🤖 AI Summary
Existing 3D visual grounding methods focus predominantly on object-level localization, neglecting higher-order spatial semantics such as activity areas, free space, and object parts. Method: We introduce Anywhere3D-Bench—the first four-tier 3D visual grounding benchmark covering activity regions, free space, objects, and parts—and systematically define and evaluate spatial-level and part-level grounding tasks. Our approach integrates 3D point cloud/voxel representations, multimodal large language models (MLLMs), explicit spatial relation encoding, and a cross-tier evaluation protocol.
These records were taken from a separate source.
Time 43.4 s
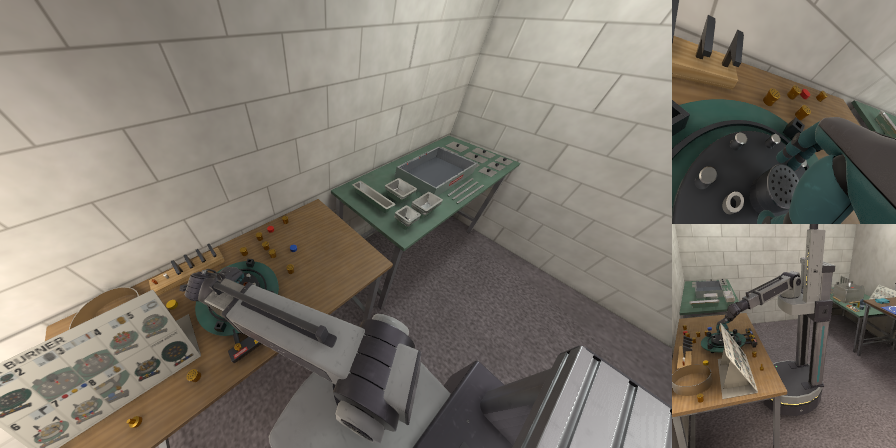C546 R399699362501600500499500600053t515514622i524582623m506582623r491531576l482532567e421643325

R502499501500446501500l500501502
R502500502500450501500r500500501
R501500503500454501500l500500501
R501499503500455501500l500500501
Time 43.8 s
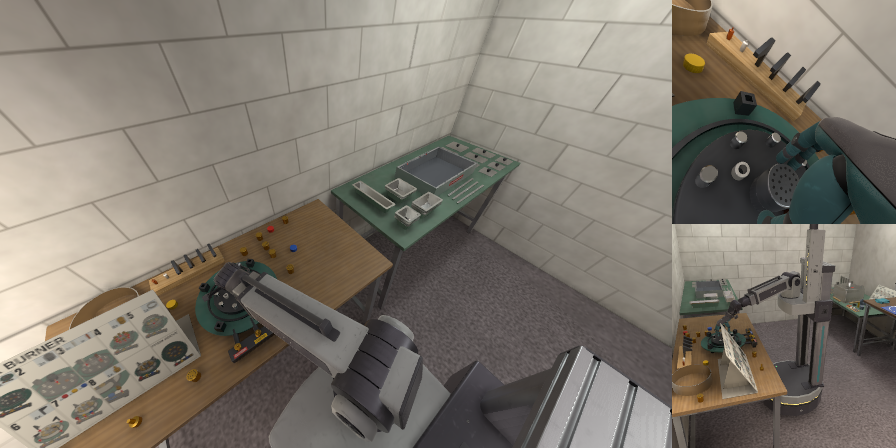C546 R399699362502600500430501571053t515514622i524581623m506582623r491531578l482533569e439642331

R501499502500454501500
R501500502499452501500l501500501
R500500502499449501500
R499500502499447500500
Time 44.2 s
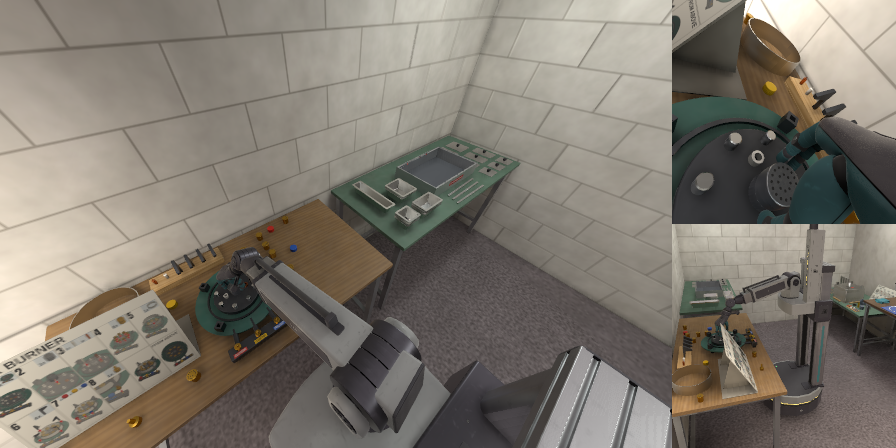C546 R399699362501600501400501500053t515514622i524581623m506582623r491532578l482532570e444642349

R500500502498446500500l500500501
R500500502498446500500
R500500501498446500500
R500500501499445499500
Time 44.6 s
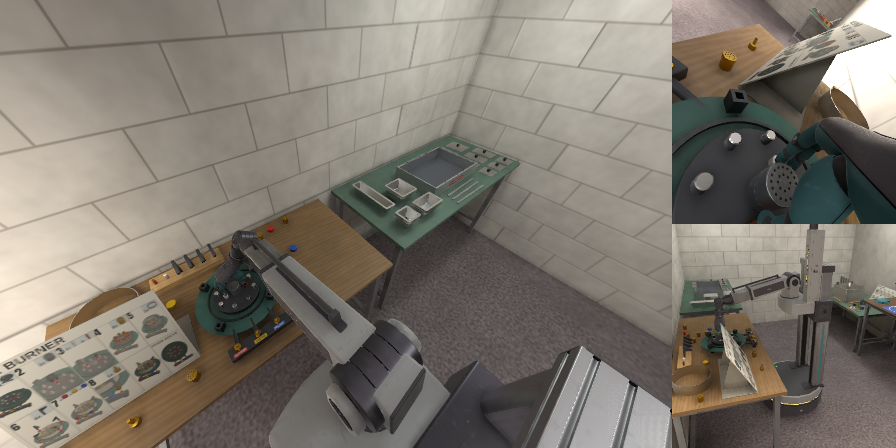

Results: State-of-the-art models (e.g., o4-mini) achieve only 23.57% and 33.94% accuracy on spatial-level and part-level grounding, respectively—substantially below region/object-level performance—revealing fundamental limitations in spatial relational reasoning and fine-grained structural perception. Anywhere3D-Bench establishes a new diagnostic benchmark to advance 3D scene understanding toward broader spatial scopes and finer granularity.
📝 Abstract
3D visual grounding has made notable progress in localizing objects within complex 3D scenes. However, grounding referring expressions beyond objects in 3D scenes remains unexplored. In this paper, we introduce Anywhere3D-Bench, a holistic 3D visual grounding benchmark consisting of 2,632 referring expression-3D bounding box pairs spanning four different grounding levels: human-activity areas, unoccupied space beyond objects, objects in the scene, and fine-grained object parts. We assess a range of state-of-the-art 3D visual grounding methods alongside large language models (LLMs) and multimodal LLMs (MLLMs) on Anywhere3D-Bench. Experimental results reveal that space-level and part-level visual grounding pose the greatest challenges: space-level tasks require a more comprehensive spatial reasoning ability, for example, modeling distances and spatial relations within 3D space, while part-level tasks demand fine-grained perception of object composition. Even the best performance model, OpenAI o4-mini, achieves only 23.57% accuracy on space-level tasks and 33.94% on part-level tasks, significantly lower than its performance on area-level and object-level tasks. These findings underscore a critical gap in current models' capacity to understand and reason about 3D scene beyond object-level semantics.